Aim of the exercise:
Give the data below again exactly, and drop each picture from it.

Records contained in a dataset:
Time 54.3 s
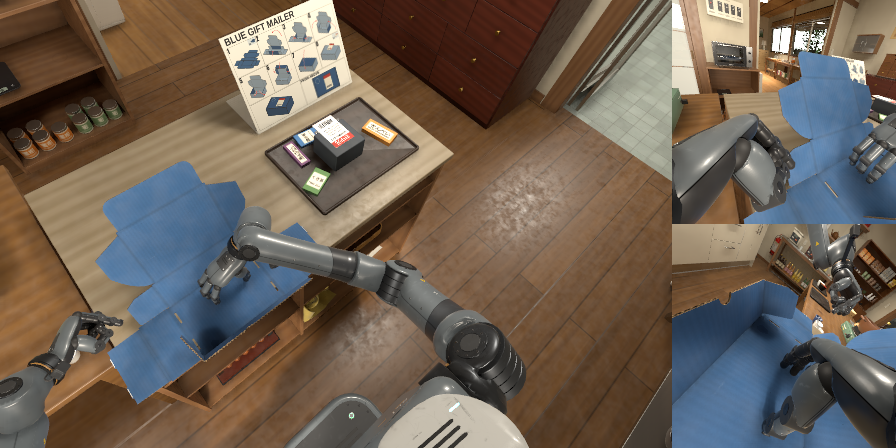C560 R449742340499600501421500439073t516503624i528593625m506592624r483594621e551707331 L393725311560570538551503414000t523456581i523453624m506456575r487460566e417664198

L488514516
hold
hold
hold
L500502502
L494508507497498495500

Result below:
Time 54.3 s
C560 R449742340499600501421500439073t516503624i528593625m506592624r483594621e551707331 L393725311560570538551503414000t523456581i523453624m506456575r487460566e417664198

L488514516
hold
hold
hold
L500502502
L494508507497498495500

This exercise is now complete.